Sitting in a quiet, destroyed neighborhood: At the heart of Iran's missile attack on Bat Yam
Reporter's Notebook: Amid the war there is a quiet here in this neighborhood, so close to the destruction. The fighting dogs are the only conflict for now.
On June 15 at around four in the afternoon, an Israel Defense Forces soldier from the Home Front Command helped a woman with her bags as she evacuated a damaged apartment in Bat Yam. Her husband was around the corner. He had parked a white car near a small grocery store, one of the few businesses open in the damaged neighborhood. It had taken him time to find parking as the traffic on the nearby streets was bumper-to-bumper.
The woman was one of many residents in a block of buildings badly damaged by an Iranian missile attack overnight between June 14 and 15.
More than twelve hours later, most of the residents had been able to pack some of their belongings in suitcases and bags and move away from the neighborhood. Up to sixty buildings were damaged in the attack and at least seven people were killed, and 200 injured.
I came to see the aftermath of the destruction in Bat Yam, a beach community just south of Tel Aviv. The breeze, which can be felt a mile from the sea, snakes its way through the alleyways and up the streets that ascend slightly from the shore.
The beaches are closed due to the war with Iran, which is now in its fourth day, but restaurants are open near the water. The outdoor gyms are also open, with men doing shoulder presses and working to improve their physique. The playgrounds that also dot the shoreline and neighborhoods nearby are largely empty. People are keeping children at home; schools are closed.

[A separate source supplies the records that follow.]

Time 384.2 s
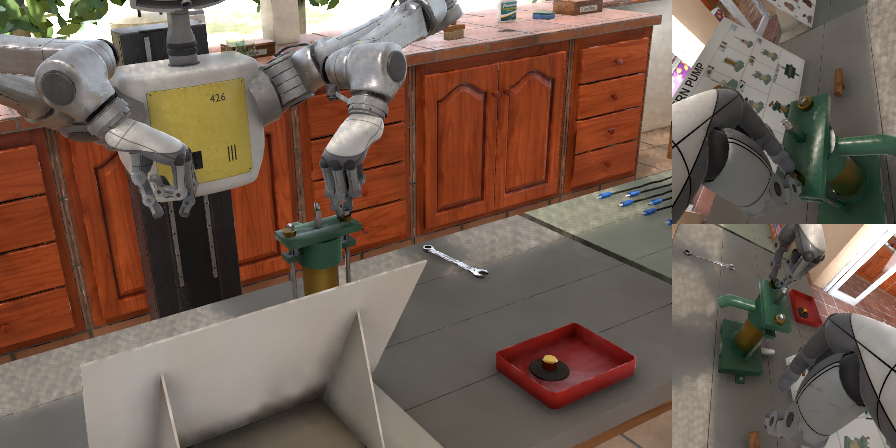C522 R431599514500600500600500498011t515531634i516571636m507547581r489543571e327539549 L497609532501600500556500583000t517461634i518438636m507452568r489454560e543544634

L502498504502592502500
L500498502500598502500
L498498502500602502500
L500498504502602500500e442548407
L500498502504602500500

There is only one family who has come, with a white blanket and their child. Other people have come to walk their dogs. There are more than 100 birds on an electric wire that stretches the length of the park overhead. There are also cats in abundance. There appear to be more birds, cats, and dogs than people due to the war that is keeping a lot of people home.
DOWN THE street, across a block of homes, is the street where the missile struck. An apartment tower has had its side ripped open by the destruction, with balconies and concrete hanging. Next to the damaged building is a large construction site and a new apartment building.
Beyond them are rows of homes, older apartments built in the 1960s and ‘70s. These homes are damaged: Some of the doors and windows are ripped open, with concrete pockmarked by shrapnel and air conditioning units ripped from external walls.
IDF soldiers are working to secure the area
Hundreds of IDF soldiers with red helmets from the Home Front Command are helping to secure the area and sift through the rubble. In the morning hours there were people missing. The army has trained for this – they have a Search and Rescue Brigade specially trained to go into damaged and collapsed buildings.I walked around the destroyed neighborhood. Some streets are open but police have cordoned off most of the area to keep onlookers out. Many people have come to see what happened, a mix of local residents, media representatives, and others. Police are encouraging people to adhere to the IDF’s guidelines: to stay near shelters and not gather.
On one street, two hundred meters from the impact site, there are shops that are damaged: a nargillah shop, a beauty salon, a hot dog stand. The windows are broken and doors are ripped off. Some of the glass has already been cleaned from the street. In another new building that appears to house offices, there are workers cleaning debris and piling it in a truck.
AT AROUND four in the afternoon, there is a sudden buzz of activity. Soldiers and others begin searching for shelters. An “extreme alert” is blasting on the phones. Several minutes later, sirens sound. The streets that had been bustling with locals, press, soldiers, and police minutes ago are now deserted. The lines of cars waiting to get through are no longer there. The shelters are full.
Some people stand outside their shelters, in hallways, or poking their heads out onto the street, having a cigarette. This is a working class neighborhood; there is a lot of diversity here. Older men and women speak Russian. Several people speak Arabic.
After a few minutes the siren stops. People begin to emerge slowly. One man, a security guard, his Glock strapped to the outside of his blue pants and black belt, walks with an urgency down the road. He’s the lone figure now outside.
Near the impact zone, Home Front Command personnel have left their vehicles, stretchers, helmets, protective glasses, and other equipment to go to shelter. Now they also begin to come back. Onlookers sneak in through a police barrier of red tape and take photos. The police return and ask the onlookers to move back.
Down the road by the shops, two young women talk about their fear in the wake of the attack. I ask them where they will stay tonight. They say they will sleep in a nearby underground bomb shelter. Around the corner, the woman who has evacuated says she will stay in a hotel with her husband.
Back at the park that has been colonized by birds and cats, a few more families have come out. Several men gossip about last night’s rocket fire. Other young men sit by a public chess table and have a cigarette. A small dog barks at a larger one; a man tries to separate them. Amid the war, there is quiet here in this neighborhood, so close to the destruction. The fighting dogs are the only conflict for now.